Often, larger organizations that have been relying on their data for decision-making for a long time have built reporting infrastructure that relies on a 1 underlying SQL query-to-1 chart relationship. This was optimal at a time when reporting tools were limited, and data analysts were the only point of contact with the data. With the evolving data landscape, everyone can become a data consumer, and tools now offer greater flexibility, which means some of those legacy systems will need to be refactored. What we recommend is to move towards a 1 dataset to 1 dashboard (or tab) relationship, meaning essentially 1 underlying SQL query to many charts.
Advantages of this include:
- Performance : With a single query to your data warehouse, the data for all charts in your dashboard is refreshed.

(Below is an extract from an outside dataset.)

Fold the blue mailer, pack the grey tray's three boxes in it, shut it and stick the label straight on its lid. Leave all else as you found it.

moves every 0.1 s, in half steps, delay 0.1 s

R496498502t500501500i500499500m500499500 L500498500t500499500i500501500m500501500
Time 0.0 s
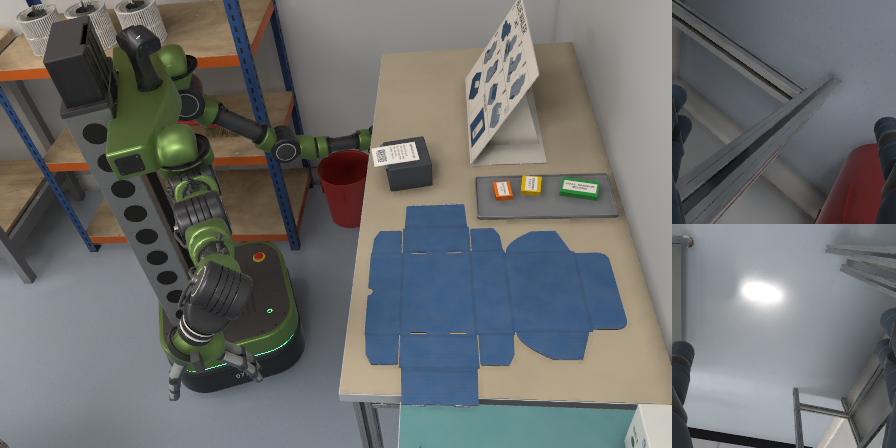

- Data consistency and accuracy : When relying on only one data source, your data is always consistent.
- Cross filtering : Clicking on one field will filter the rest of the dashboard, allowing easy exploration.
- Easier filtering : Instead of applying each filter to 10 charts with similar names, apply the filter once to the underlying dataset.
- Maintainability : Has your data source changed? Great, now you only have one place you need to update.
- Expandability : Updating the underlying dataset with, for example, an additional join can add additional insights while preserving all the advantages above, versus creating a brand new independent chart with its separate data connection that will not tie in.
Now that we have covered the desired query-to-chart relationship let’s explore why we recommended using datasets, a separate Sigma feature, instead of Sigma’s recommended approach of building your reporting table in a hidden tab and basing charts off that in-dashboard table.
Datasets
Let’s explore the reasons why it’s not always possible to get the dashboard we want, even when we have a great framework for building it.
Create datasets using Sigma’s internal tool, and once you create a dataset, you can either:
- Use Sigma’s dataset-building tool and connect directly to Snowflake tables
- Use Sigma’s dataset-building tool and connect to other datasets
- Write custom SQL queries
- Connect Sigma to UDFs for computing results
Building reports
When building reports, keep in mind that aggregations and grouping should be done on the visualization level, not the dataset.
Formatting data
- IDs : For unique IDs composed of digits only, format them as text at the dataset level otherwise, they will behave unexpectedly as they will be considered a number.
- Dates : Format your fields (ie currency fields, whole numbers, etc.) at the dataset level. This will save you time and make your dataset easier to use.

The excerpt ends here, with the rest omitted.